In TimescaleDB, chunking is the mechanism which scales PostgreSQL for time-series workloads. Chunks are created by automatically partitioning data by multiple dimensions (one of which is time). In a blog post, TimeScaleDB specifies, “this is done in a fine-grain way such that one dataset may be comprised of 1000s of chunks, even on a single node.”
Chunking offers a wide set of capabilities unlike sharding, which only offers the option to scale out. These include scaling-up (on the same node) and scaling-out (across multiple nodes). It also offers elasticity, partitioning flexibility, data retention policies, data tiering, and data reordering. TimescaleDB also automatically partitions a table across multiple chunks on the same instance, whether on the same or different disks.
TimescaleDB’s multi-dimensional chunking auto-creates chunks, keeps recent data chunks in memory, and provides time-oriented data lifecycle management (e.g., for data retention, reordering, or tiering policies).
However, one issue is the management of the number of chunks (i.e., “sub-problems”).

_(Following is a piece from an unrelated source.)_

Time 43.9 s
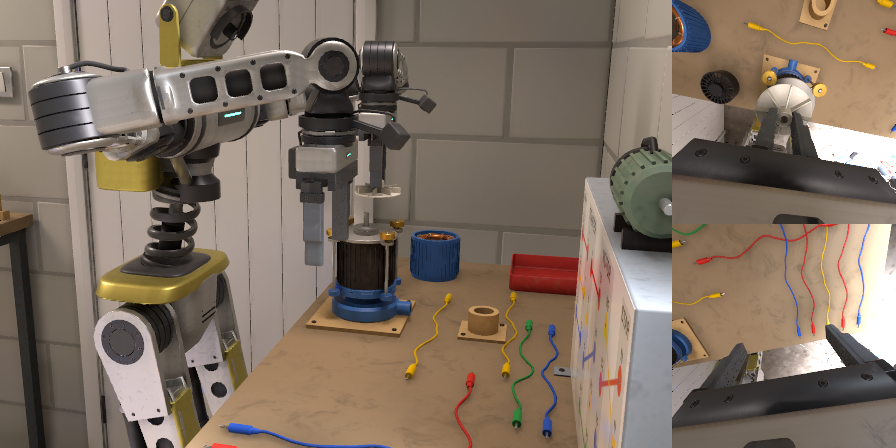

For this, they have come up with hypertable abstraction to make partitioned tables easy to use and manage.
Hypertable abstraction makes chunking manageable
Hypertables are typically used to handle a large amount of data by breaking it up into chunks, allowing operations to execute efficiently. However, when the number of chunks is large, these data chunks can be distributed over several machines by using distributed hypertables. Distributed hypertables are similar to normal hypertables, but they add an additional layer of hypertable partitioning by distributing chunks across data nodes. They are designed for multi-dimensional chunking with a large number of chunks (from 100s to 10,000s), offering more flexibility in how chunks are distributed across a cluster.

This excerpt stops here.